解读章太炎著《驳康有为论革命书》
第一至二段:章太炎认为《立宪书》是康有为为了个人富贵向满清皇帝献媚。
第三至九段:章太炎强烈批判康有为的“满汉不分,君民同体”思想。“夫满洲种族,是曰东胡,西方谓之通古斯种,固与匈奴殊类。虽以匈奴言之,彼既大去华夏,永滞不毛,言语、政教、饮食、居处,一切自异于域内,犹得谓之同种也耶?”“彼满洲者,其为归化汉人乎?其为陵制汉人乎?堂子妖神,非郊丘之教;辫发璎珞,非弁冕之服;清书国语,非斯、邈之文。徒以尊事孔子,奉行儒术,崇饰观听,斯乃不得已而为之,而即以便其南面之术,愚民之计。若言同种,则非使满人为汉种,乃适使汉人为满种也。”“至谓衣服辫发,汉人已化而同之,虽复改为宋、明之服,反觉不安。抑不知此辫发胡服者,将强迫以成之耶?将安之若性也?禹入裸国,被发文身;墨子入楚,锦衣吹笙。非乐而为此也,强迫既久,习与性成,斯固不足以定是非者。吾闻洪、杨之世,人皆蓄发,不及十年,而曾、左之师摧陷洪氏,复从髡薙。是时朋侪相对,但觉纤首锐颠,形状噩异。然则蓄发之久,则以蓄发为安;辫发之久,则以辫发为安。向使满洲制服,涅齿以黛,穿鼻以金,刺体以龙,涂面以垩,恢诡殊形,有若魑魅,行之二百有六十年,而人亦安之无所怪矣!不问其是非然否,而惟问其所安,则所谓祖宗成法不可轻变者,长素亦何以驳之乎?野蛮人有自去其板齿,而反讥有齿者为犬类,长素之说,得无近于是耶?”“若满洲者,固人人欲尽汉种而屠戮之,其非为豫酋一人之志可知也。是故秦、赵之仇白、项,不过仇其一人;汉族之仇满洲,则当仇其全部。”

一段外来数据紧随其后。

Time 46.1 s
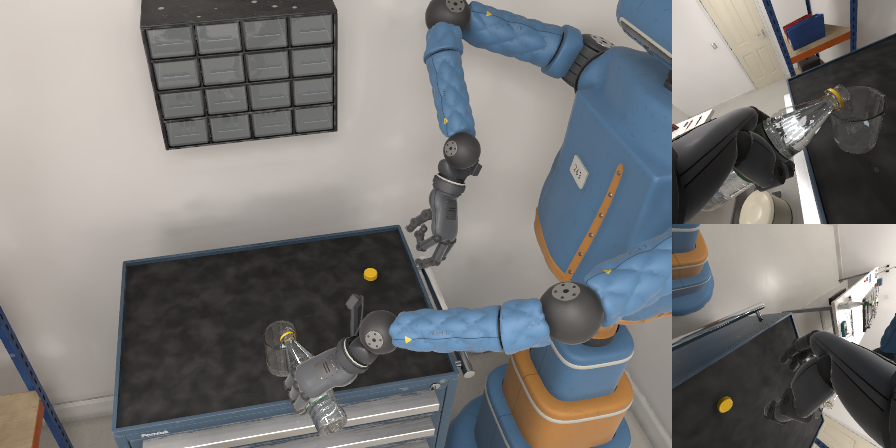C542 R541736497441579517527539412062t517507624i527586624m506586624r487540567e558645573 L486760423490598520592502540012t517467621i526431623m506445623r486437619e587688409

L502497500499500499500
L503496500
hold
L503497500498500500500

第十段:章太炎反对康有为“清廷重用汉人官吏”的观点。“夫所谓奴隶者,岂徒以形式言耶?曾、左诸将,倚畀虽重,位在藩镇,蕞尔弹丸,未参内政。且福康安一破台湾,而遂有贝子、郡王之赏;曾、左反噬洪氏,挈大圭九鼎以付满洲,爵不过通侯,位不过虚名之内阁。曾氏在日,犹必谄事官文,始得保全首领。较其轻重,计其利害,岂可同日而道?近世军机首领,必在宗藩。夫大君无为,而百度自治,为首领者,亦以众员供其策使,彼恭、醇二邸之仰成,而沈、李、翁、孙之有事,乃适见此为奴隶,而彼为主人也。阶位虽高,犹之阉宦仆竖,而赐爵仪同者,彼固仰承风旨云尔,曷能独行其意哉!”
第十一至十四段:章太炎反对康有为“清廷轻徭薄赋”的观点,认为清王朝对人民的剥削、压迫比以往朝代更甚,清王朝的腐败官吏横征暴敛,清廷数次兴文字狱,屠杀知识分子和进步人士。
第十五段:章太炎认为光绪支持变法是出于私心,为了夺得实权,而不是为了国家富强。“殷忧内结,智计外发,知非变法,无以交通外人,得其欢心;非交通外人,得其欢心,无以挟持重势,而排沮太后之权力。载湉小丑,未辨菽麦,铤而走险,固不为满洲全部计。长素乘之,投间抵隙,其言获用,故戊戌百日之政,足以书于盘盂,勒于钟鼎,其述则公,而其心则只以保吾权位也。”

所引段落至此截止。